AMPHITHEATRE OF TYSDRUS (EL DJEM.)
CORRIDOR OF FIRST STOREY.
FROM A PHOTOGRAPH BY F. RITCHIE ESQUIRE.
The windows of the fourth storey of the Coliseum are square-headed, as was generally the case in monuments of this kind; but at El-Djem the heads of the windows are neither straight nor semicircular, but segmental, and they are built as true arches, with voussoirs. They are placed at every third interpilaster.
The study of these African monuments would be very interesting to one who would undertake to write the history of arch and vault building. Specimens are frequently met with amongst these ruins, showing that problems had been solved at a very early date in Africa, which many stereotomists suppose to have been known only for a few centuries.
Each of the three lower storeys possessed sixty-four columns and arches, and at each extremity was a grand entrance, but the west one is included in the breach made by Mohammed Bey in 1697, to prevent the building being again used as a fortress. Since then the work of destruction has gone on rapidly, and now fully one-third of the whole of the perimeter is destroyed.
The interior of the amphitheatre has suffered much more than the exterior, doubtless from the fact that it has so often served as a fortress, and partly from the material having been taken to block up the lower galleries, and to build the modern village. Almost all the steps have disappeared, although these are shown in Bruce’s sections as rising in a great bank or incline, and with but one slight break, from the arena to the third storey, and again between the top of this third storey and the face of the attic. El-Bekri mentions this disposition of seats; he says, ‘The height is 24 toises; all the interior is disposed in steps from bottom to top.’[132]
Bruce’s remarks regarding El-Djem are very brief, but they cause the utmost regret that his finished drawings, and especially the subterranean plan of the building, should not be forthcoming.
I turned again to the north-west, and came to Tisdrus, as it was anciently called—now El-Gemme—where there is a large and spacious amphitheatre, perfect, as to the desolation of time, had not Mahomet Bey blown up four arches of it from the foundation, that it might not serve as a fortress to the rebel Arabs. The sections, elevations, and plans, with the whole detail of its parts, are in the King’s Collection. I have still a subterraneous horizontal section to add to it, an entrance to which I forced open in my journey along the coast to Tripoli, and an explanation[133] of all its parts, when I shall have time and a little assistance, but its sketch is perfectly completed already. This was made so as to be filled up with water by means of a sluice and aqueduct, which are still entire. The water rose up in the arena through a large square hole, faced with hewn stone in the middle, when there was occasion for water games or naumachiæ.

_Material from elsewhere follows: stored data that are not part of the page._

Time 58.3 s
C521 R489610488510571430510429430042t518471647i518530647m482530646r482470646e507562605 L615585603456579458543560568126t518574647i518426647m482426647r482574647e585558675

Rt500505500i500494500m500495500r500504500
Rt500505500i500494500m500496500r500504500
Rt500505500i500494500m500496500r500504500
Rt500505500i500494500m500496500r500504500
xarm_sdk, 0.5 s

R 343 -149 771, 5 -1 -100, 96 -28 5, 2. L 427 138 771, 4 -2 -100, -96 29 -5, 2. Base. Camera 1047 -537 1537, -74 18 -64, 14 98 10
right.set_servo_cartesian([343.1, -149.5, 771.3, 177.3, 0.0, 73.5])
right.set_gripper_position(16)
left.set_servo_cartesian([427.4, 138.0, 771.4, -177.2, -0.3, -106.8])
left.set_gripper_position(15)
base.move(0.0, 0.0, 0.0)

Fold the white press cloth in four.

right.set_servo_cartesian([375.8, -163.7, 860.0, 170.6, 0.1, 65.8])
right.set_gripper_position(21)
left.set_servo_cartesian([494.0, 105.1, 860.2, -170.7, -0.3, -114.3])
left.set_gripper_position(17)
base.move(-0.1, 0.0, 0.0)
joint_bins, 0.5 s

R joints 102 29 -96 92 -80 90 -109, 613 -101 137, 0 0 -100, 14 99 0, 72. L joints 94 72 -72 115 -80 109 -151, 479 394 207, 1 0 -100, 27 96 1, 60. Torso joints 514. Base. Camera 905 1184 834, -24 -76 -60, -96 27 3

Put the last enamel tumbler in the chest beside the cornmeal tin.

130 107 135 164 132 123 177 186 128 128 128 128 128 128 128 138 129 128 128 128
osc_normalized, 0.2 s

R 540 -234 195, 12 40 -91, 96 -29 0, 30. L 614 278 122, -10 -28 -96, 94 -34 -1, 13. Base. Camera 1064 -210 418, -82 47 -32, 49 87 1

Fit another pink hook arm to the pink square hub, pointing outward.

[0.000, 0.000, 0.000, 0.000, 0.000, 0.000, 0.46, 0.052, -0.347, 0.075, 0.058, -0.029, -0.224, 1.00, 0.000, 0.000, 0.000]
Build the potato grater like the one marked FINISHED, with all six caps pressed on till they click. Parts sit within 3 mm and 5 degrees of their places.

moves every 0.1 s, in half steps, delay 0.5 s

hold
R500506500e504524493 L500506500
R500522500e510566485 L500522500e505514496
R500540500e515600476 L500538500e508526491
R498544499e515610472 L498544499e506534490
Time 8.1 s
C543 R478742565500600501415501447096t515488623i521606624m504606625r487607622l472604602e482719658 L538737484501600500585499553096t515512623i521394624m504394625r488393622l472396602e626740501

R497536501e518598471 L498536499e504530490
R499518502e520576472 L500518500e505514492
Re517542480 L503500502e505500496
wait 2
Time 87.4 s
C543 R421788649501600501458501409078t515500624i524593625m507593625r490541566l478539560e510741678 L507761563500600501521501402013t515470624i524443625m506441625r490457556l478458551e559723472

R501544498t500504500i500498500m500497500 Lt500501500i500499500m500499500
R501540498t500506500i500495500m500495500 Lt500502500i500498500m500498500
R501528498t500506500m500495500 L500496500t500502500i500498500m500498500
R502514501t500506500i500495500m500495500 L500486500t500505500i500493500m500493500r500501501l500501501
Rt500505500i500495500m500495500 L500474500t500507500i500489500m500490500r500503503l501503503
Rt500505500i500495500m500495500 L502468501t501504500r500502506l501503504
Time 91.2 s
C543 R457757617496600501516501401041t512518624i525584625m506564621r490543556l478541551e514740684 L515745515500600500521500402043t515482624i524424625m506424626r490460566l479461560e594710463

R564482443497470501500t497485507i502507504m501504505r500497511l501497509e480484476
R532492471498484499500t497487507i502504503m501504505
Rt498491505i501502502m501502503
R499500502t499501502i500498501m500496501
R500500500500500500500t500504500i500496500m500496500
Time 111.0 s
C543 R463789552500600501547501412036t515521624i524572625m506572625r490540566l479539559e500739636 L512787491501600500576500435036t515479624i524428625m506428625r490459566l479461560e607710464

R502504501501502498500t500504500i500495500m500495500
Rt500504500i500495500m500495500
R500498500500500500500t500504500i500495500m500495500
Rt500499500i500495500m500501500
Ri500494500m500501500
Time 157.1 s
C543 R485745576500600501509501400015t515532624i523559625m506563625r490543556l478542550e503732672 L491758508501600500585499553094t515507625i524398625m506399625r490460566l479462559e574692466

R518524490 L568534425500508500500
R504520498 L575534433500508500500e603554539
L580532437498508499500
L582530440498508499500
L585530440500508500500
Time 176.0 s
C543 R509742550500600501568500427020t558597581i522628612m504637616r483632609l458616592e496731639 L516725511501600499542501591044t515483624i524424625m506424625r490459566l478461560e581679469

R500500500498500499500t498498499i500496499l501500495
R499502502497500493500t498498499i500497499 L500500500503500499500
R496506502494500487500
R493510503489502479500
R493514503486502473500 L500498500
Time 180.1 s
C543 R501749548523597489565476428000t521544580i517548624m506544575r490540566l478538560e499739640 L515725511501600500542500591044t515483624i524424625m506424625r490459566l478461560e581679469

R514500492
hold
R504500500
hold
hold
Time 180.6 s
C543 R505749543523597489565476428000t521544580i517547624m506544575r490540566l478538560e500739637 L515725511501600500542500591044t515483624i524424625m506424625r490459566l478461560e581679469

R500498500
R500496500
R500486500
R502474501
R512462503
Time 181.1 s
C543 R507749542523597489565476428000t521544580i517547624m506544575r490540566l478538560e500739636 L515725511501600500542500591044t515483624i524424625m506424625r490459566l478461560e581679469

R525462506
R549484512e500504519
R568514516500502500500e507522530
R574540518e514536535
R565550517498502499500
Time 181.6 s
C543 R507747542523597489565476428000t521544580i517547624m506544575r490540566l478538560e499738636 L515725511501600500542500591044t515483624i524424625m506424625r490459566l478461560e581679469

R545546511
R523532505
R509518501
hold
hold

Dr. Shaw imagines that this was intended to contain the pillars that supported the velum, which protected the spectators from the influence of the sun. It might have served for both purposes, but it seems to be too large for the latter; though I confess, the more I have considered the size and construction of these amphitheatres, the less I have been able to form an idea concerning this velum, or the manner in which it served the people, how it was secured, and how it was removed.[134] This was the last ancient building I visited in the kingdom of Tunis, and I believe I may confidently say that there is not, either in the territory of Algiers or Tunis, a fragment of good taste of which I have not brought a drawing to Britain.